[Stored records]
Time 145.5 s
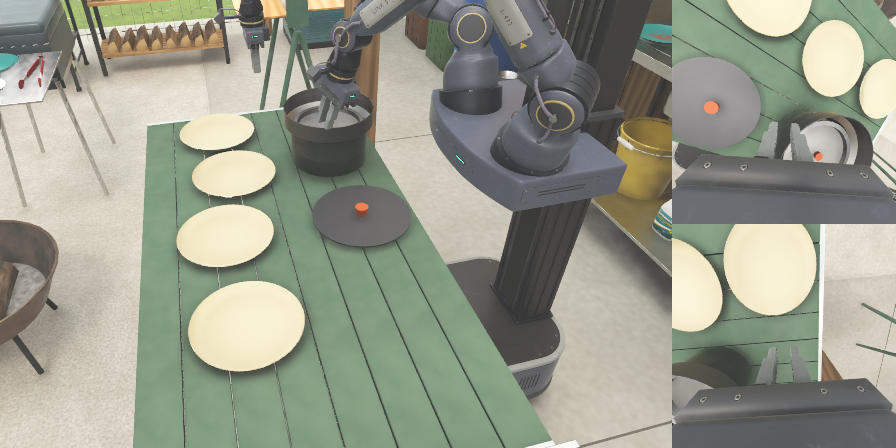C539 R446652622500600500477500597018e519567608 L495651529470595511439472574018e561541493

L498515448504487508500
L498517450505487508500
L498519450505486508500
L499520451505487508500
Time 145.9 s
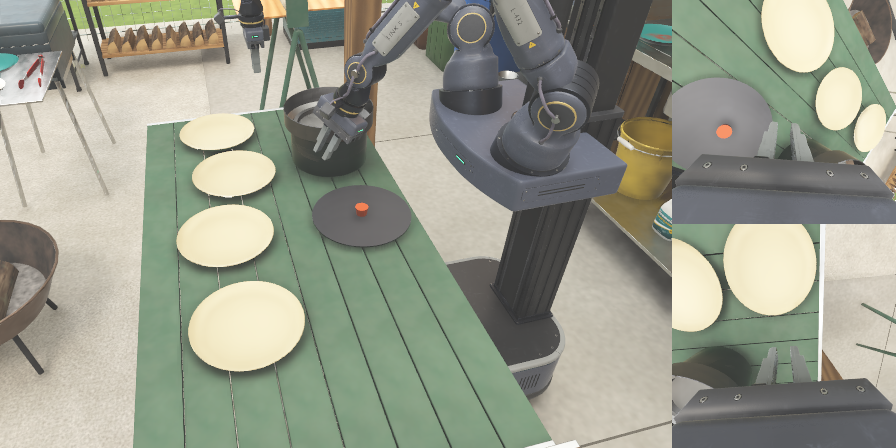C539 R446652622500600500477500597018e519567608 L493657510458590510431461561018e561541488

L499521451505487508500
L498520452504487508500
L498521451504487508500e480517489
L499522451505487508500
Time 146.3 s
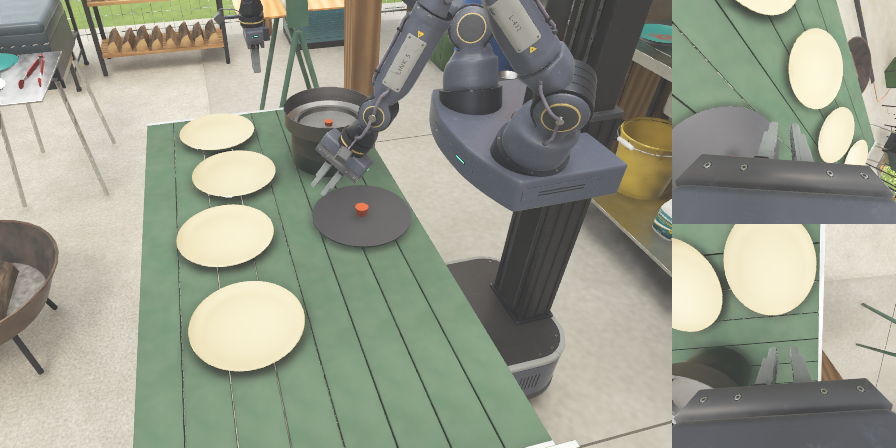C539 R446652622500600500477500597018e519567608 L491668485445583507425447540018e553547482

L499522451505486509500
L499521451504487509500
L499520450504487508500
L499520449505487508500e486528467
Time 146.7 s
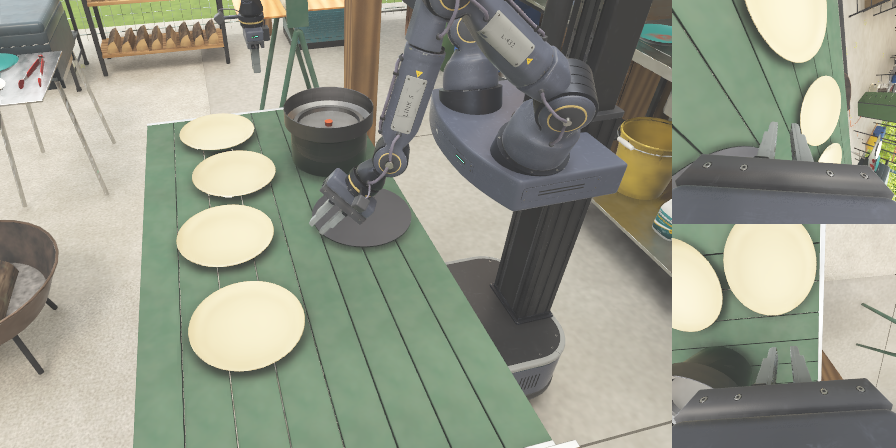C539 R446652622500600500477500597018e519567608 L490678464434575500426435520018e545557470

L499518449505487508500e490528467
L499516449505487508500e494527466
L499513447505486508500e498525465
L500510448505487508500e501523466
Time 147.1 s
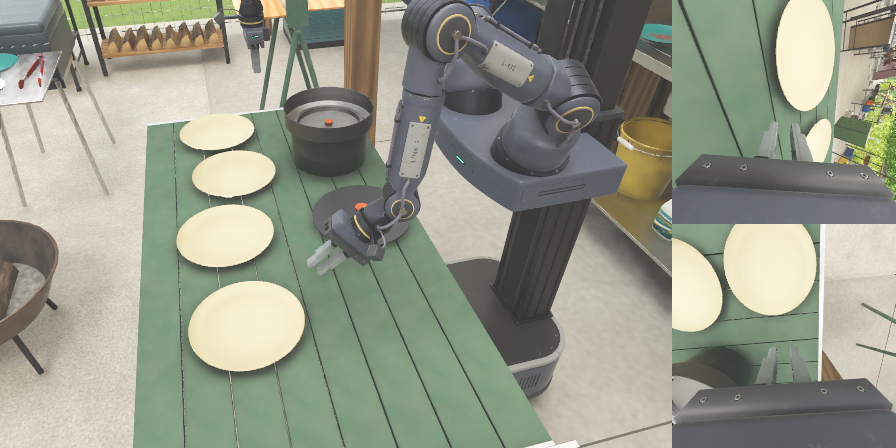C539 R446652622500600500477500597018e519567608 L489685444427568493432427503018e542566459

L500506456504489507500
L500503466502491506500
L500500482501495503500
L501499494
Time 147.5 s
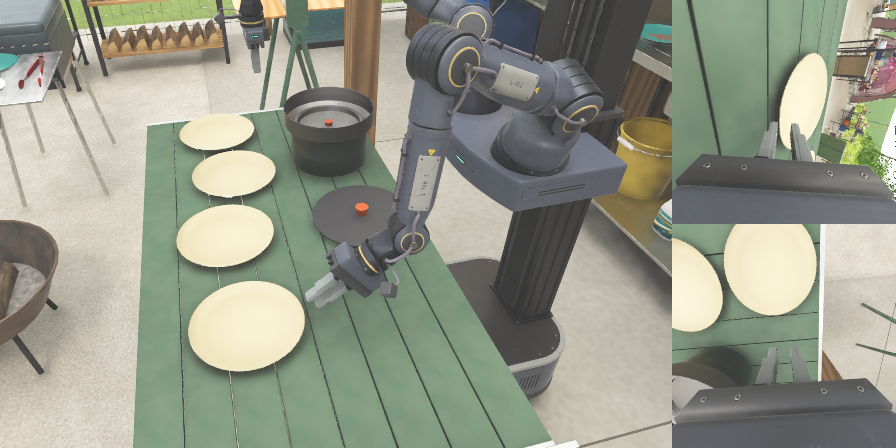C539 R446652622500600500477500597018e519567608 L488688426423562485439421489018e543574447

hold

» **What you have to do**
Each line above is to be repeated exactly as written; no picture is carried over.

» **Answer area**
Time 145.5 s
C539 R446652622500600500477500597018e519567608 L495651529470595511439472574018e561541493

L498515448504487508500
L498517450505487508500
L498519450505486508500
L499520451505487508500
Time 145.9 s
C539 R446652622500600500477500597018e519567608 L493657510458590510431461561018e561541488

L499521451505487508500
L498520452504487508500
L498521451504487508500e480517489
L499522451505487508500
Time 146.3 s
C539 R446652622500600500477500597018e519567608 L491668485445583507425447540018e553547482

L499522451505486509500
L499521451504487509500
L499520450504487508500
L499520449505487508500e486528467
Time 146.7 s
C539 R446652622500600500477500597018e519567608 L490678464434575500426435520018e545557470

L499518449505487508500e490528467
L499516449505487508500e494527466
L499513447505486508500e498525465
L500510448505487508500e501523466
Time 147.1 s
C539 R446652622500600500477500597018e519567608 L489685444427568493432427503018e542566459

L500506456504489507500
L500503466502491506500
L500500482501495503500
L501499494
Time 147.5 s
C539 R446652622500600500477500597018e519567608 L488688426423562485439421489018e543574447

hold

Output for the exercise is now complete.